Abirpothi

Ratan Parimoo retrospective opens at Bikaner House, New Delhi

Ratan Parimoo Scarlet Pearls, 1959 Oil and pebbles on board 23 x 40 inches

Gallerie Splash will present Grammar of Seeing, a major retrospective of Ratan Parimoo’s abstract phase, curated by Satyajit Dave, at Bikaner House’s Centre for Contemporary Art in New Delhi from June 12 to June 16, 2026. The show brings together paintings, prints, drawings, collages, works on paper, and archival material to trace Parimoo’s artistic evolution and reassess his place in Indian modernism.

Titled Grammar of Seeing: A Retrospective of Becoming, the exhibition is positioned as a curatorial reconsideration of Parimoo not only as an artist, but also as an art historian, teacher, and thinker whose practice linked observation, pedagogy, and material experimentation. The exhibition is a “corrective act of looking” that foregrounds his role in the material history of Indian abstraction.

Ratan Parimoo | Boats On Riverside – 2, 1953 | Water Color on paper | 10.63 x 22 Inches | Image Credit: Gallerie Splash

The exhibition is structured in three sections : The Observed WorldBetween Memory and Method, and Abstraction Becomes Language  and follows Parimoo’s trajectory from early figurative studies and Kashmir-related works of the 1950s to his later abstract practice. According to the curator’s note, the display emphasizes how abstraction emerged from discipline, memory, training, and sustained visual inquiry rather than as a rupture with representation.

Works from the 1950s and 1960s reveal Parimoo’s movement from academic drawing and landscape studies toward a more independent visual language built through line, gesture, color, surface, and repetition. The exhibition also highlights his early experiments with sand, pigment, glue, pebbles, and other textured materials, connecting these choices to his broader interest in surface and form.

Archive as artwork

A notable feature of the show is its use of archives as an integral part of the curatorial structure. Alongside artworks, visitors will encounter photographs, letters, personal correspondences, exhibition invitations, catalogues, lecture notices, student records, and writings by the artist.

According to the press release, this material is not presented as background documentation, but as part of Parimoo’s creative and intellectual world. By placing image, text, memory, and process in dialogue, the exhibition aims to show how his art developed through teaching, research, and reflection as much as through painting itself.

About Ratan Parimoo

Born in 1936 in Srinagar, Ratan Parimoo is described in the release as one of India’s leading art historians and an accomplished painter and teacher. He co-founded the Baroda Group of Artists in 1956 with figures including G.R. Santosh, K.G. Subramanyan, Shanti Dave, N.S. Bendre, and Jyoti Bhatt, and later headed the Department of Art History and Aesthetics at M.S. University, Baroda from 1966 to 1991.
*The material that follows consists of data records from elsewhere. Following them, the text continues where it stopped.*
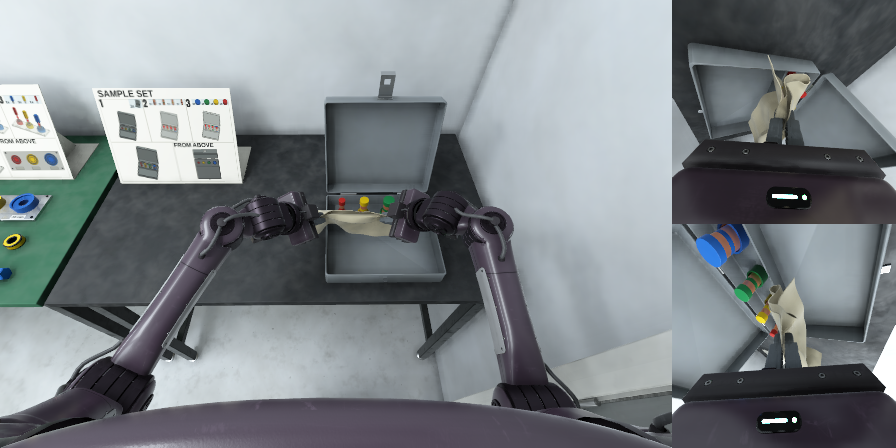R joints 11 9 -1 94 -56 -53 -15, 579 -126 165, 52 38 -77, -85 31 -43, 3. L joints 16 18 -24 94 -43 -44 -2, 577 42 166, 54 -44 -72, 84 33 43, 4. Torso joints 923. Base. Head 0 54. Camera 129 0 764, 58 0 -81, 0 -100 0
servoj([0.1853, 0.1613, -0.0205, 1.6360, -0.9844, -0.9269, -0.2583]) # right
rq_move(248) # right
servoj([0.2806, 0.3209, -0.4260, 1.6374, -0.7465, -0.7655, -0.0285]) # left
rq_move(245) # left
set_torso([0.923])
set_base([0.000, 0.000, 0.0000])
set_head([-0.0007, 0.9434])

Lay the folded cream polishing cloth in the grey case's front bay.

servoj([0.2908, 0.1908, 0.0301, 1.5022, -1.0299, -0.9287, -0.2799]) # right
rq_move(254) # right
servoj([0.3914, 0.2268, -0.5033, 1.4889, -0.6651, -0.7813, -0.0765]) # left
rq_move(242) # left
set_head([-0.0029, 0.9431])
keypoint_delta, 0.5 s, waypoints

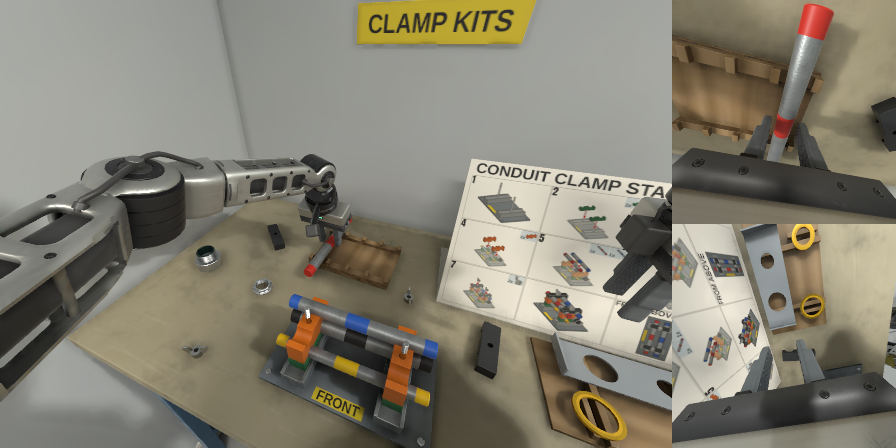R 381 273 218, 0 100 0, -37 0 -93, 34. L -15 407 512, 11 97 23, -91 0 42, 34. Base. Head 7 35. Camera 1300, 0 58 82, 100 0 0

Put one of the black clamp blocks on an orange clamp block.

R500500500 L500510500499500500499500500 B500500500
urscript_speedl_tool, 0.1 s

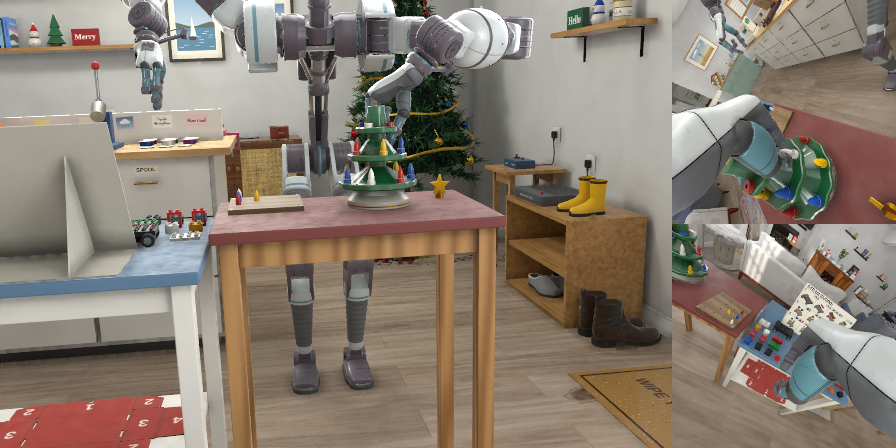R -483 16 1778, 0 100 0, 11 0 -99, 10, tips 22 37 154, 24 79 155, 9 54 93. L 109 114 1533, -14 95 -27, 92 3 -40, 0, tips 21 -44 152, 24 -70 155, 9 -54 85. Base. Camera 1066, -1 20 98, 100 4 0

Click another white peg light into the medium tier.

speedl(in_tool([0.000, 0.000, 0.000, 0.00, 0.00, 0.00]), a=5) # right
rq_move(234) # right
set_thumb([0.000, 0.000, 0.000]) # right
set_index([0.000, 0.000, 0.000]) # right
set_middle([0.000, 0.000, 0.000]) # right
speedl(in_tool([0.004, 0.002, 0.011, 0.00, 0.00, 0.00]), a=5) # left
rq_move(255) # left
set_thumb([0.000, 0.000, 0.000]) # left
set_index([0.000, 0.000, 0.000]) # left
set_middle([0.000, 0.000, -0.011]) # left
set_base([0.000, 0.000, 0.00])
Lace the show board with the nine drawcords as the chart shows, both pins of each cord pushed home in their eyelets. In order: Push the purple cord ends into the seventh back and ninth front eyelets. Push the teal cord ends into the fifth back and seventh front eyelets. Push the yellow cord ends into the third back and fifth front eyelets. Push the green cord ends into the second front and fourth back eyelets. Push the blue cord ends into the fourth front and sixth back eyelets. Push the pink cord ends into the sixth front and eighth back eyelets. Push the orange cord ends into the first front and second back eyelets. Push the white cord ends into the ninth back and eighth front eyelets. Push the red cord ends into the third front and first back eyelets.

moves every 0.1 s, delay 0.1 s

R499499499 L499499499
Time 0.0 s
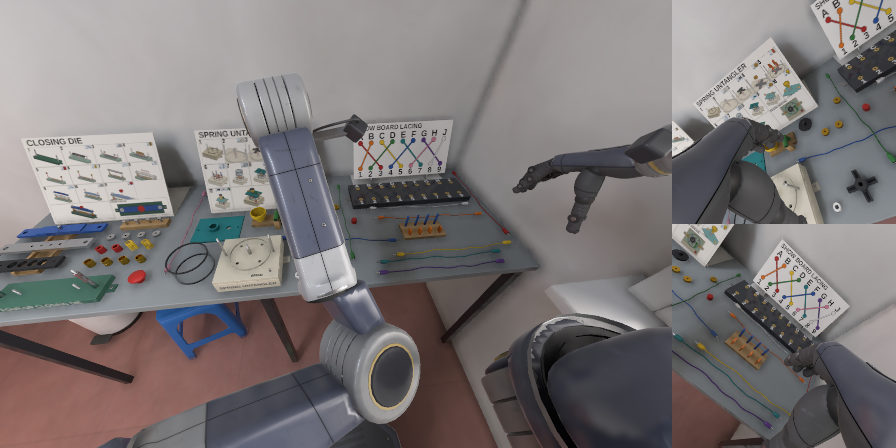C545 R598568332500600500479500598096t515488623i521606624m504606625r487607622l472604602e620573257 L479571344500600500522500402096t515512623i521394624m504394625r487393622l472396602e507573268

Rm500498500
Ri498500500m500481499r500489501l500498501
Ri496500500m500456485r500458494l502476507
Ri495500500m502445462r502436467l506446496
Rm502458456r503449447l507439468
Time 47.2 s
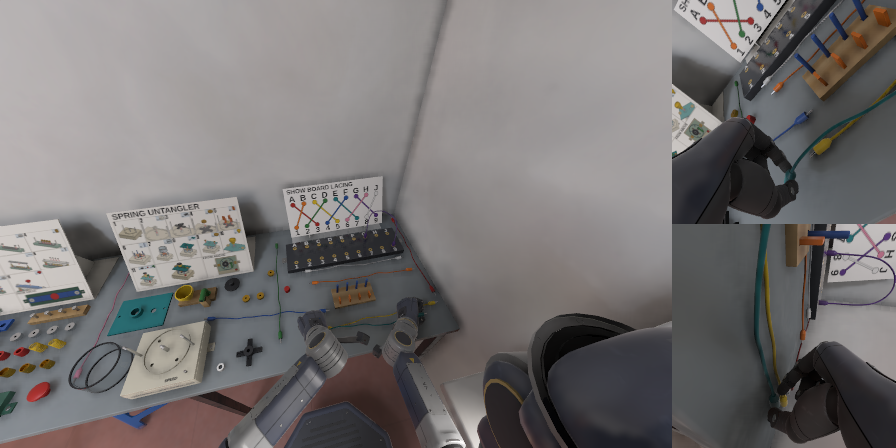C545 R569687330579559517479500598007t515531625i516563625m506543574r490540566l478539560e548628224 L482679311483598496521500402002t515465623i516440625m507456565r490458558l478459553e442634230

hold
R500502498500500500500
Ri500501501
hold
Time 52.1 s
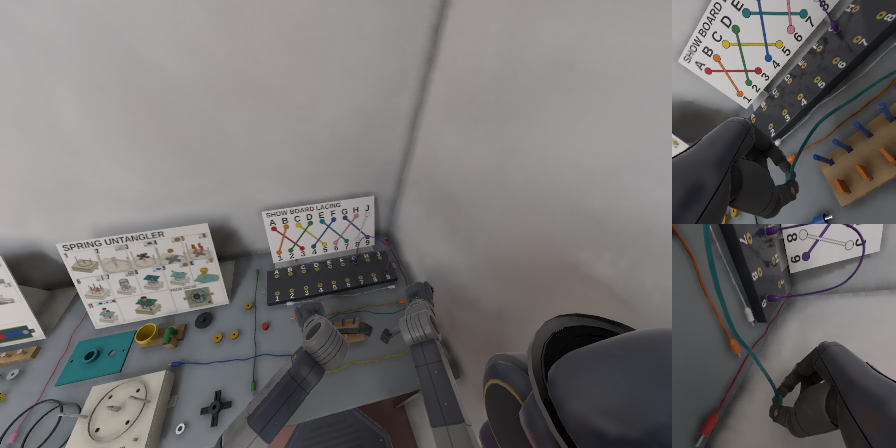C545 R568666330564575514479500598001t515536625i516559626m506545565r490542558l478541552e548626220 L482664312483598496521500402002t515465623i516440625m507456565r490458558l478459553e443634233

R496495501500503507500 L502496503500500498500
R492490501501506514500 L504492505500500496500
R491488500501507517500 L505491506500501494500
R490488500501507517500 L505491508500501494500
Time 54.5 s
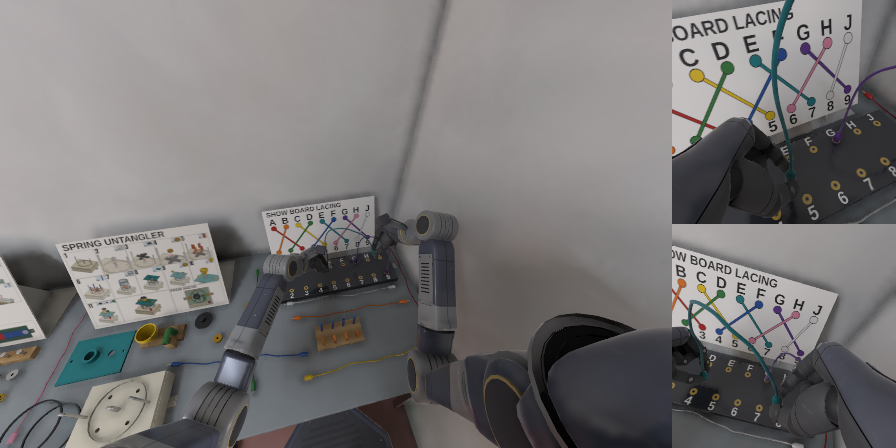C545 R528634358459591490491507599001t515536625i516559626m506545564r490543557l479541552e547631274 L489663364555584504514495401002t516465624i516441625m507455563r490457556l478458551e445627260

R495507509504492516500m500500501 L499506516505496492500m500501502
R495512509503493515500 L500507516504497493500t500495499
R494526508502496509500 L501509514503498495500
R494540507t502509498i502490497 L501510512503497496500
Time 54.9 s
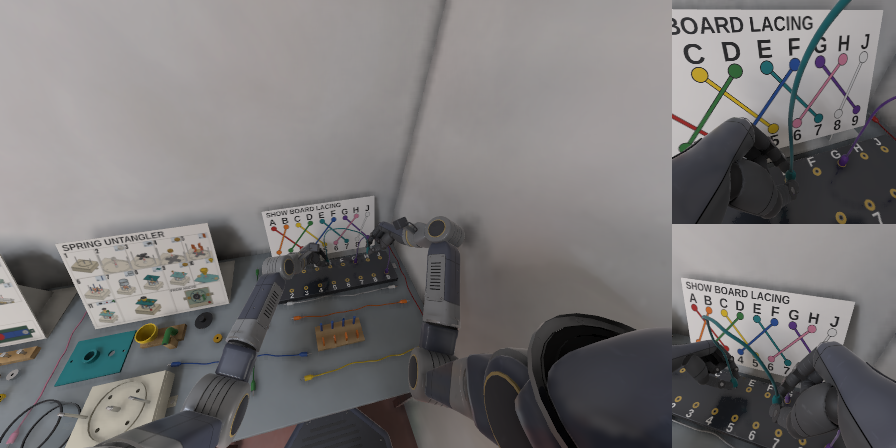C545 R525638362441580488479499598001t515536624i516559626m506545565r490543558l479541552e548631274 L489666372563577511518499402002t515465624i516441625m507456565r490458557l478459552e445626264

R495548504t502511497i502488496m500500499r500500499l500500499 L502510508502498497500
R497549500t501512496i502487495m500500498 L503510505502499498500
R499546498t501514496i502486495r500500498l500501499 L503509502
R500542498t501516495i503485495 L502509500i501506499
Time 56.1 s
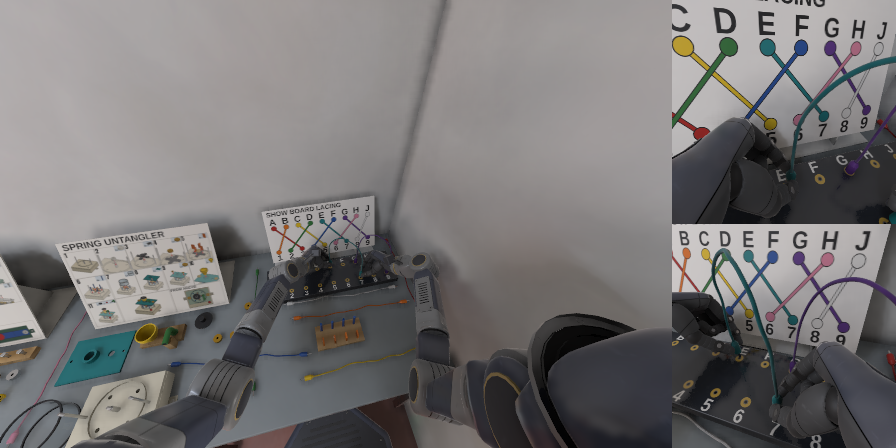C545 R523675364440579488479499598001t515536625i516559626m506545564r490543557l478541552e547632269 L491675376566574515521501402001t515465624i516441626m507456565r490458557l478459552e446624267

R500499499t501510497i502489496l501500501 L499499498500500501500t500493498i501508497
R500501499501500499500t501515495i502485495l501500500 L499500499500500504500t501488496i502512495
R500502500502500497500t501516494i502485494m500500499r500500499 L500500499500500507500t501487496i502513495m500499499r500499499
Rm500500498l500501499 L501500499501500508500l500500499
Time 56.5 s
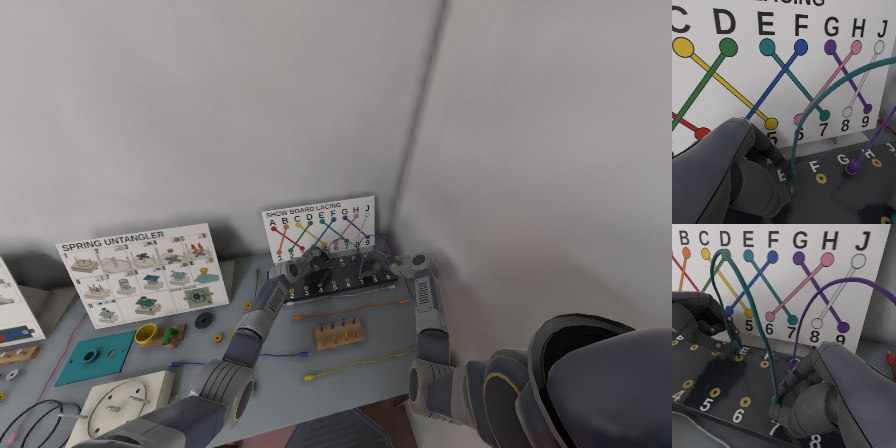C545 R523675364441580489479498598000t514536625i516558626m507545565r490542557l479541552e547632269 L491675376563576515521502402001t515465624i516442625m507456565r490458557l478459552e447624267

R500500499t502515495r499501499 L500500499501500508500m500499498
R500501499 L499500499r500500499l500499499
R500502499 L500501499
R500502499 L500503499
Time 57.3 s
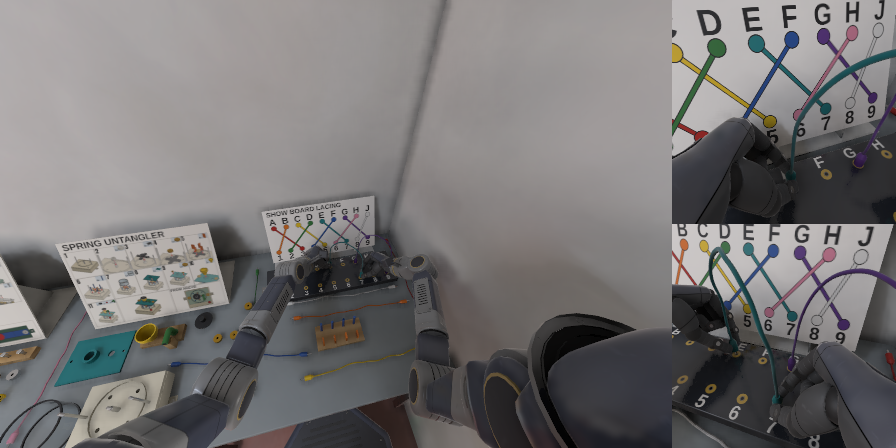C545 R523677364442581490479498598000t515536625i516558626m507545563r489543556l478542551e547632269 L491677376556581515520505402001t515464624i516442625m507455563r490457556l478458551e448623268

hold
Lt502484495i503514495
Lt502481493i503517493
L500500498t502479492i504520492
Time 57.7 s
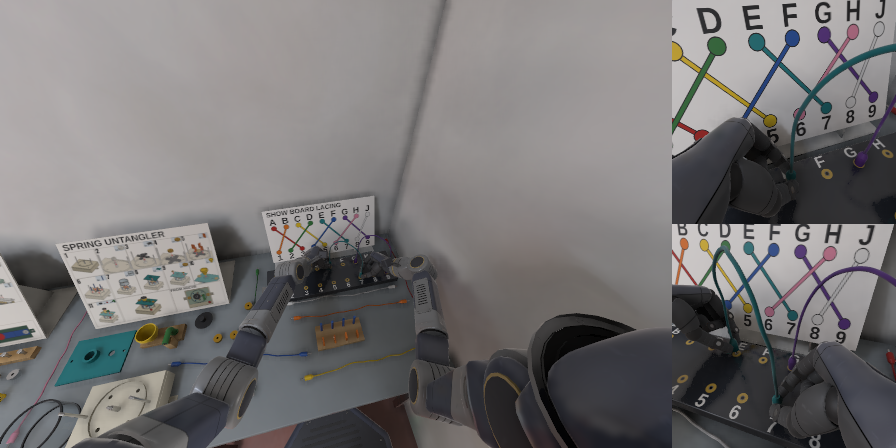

The exhibition also underscores his long teaching career and his role in shaping modern art discourse in India. Curator Satyajit Dave frames Parimoo as an intellectually rigorous but under-recognized figure whose work expands the history of Indian abstraction through memory, method, and material intelligence.

Ratan Parimoo | Biomorphic Forms 10, 1969 | Oil on canvas | 45 x 24 inches | Image Credit: Gallerie Splash

Curatorial framing

Dave’s curatorial note stresses Parimoo’s development across several registers: early Kashmir landscapes, academic studies, Baroda-era pedagogy, and mature abstraction. The exhibition treats Kashmir as “perceptual memory” rather than nostalgia, and reads Baroda as the decisive site of formation where method and making became central to his artistic language.

The curatorial approach also situates Parimoo within wider networks of Indian and global modernism, linking him to figures and institutions such as N. S. Bendre, Jyoti Bhatt, Gulammohammed Sheikh, Mulk Raj Anand, the Courtauld Institute, MIT, Berkeley, and the Museum Society of Bombay.

The exhibition is being presented as part of Gallerie Splash’s research-driven programming, with the gallery positioning itself at the intersection of art, design, architecture, and material practices.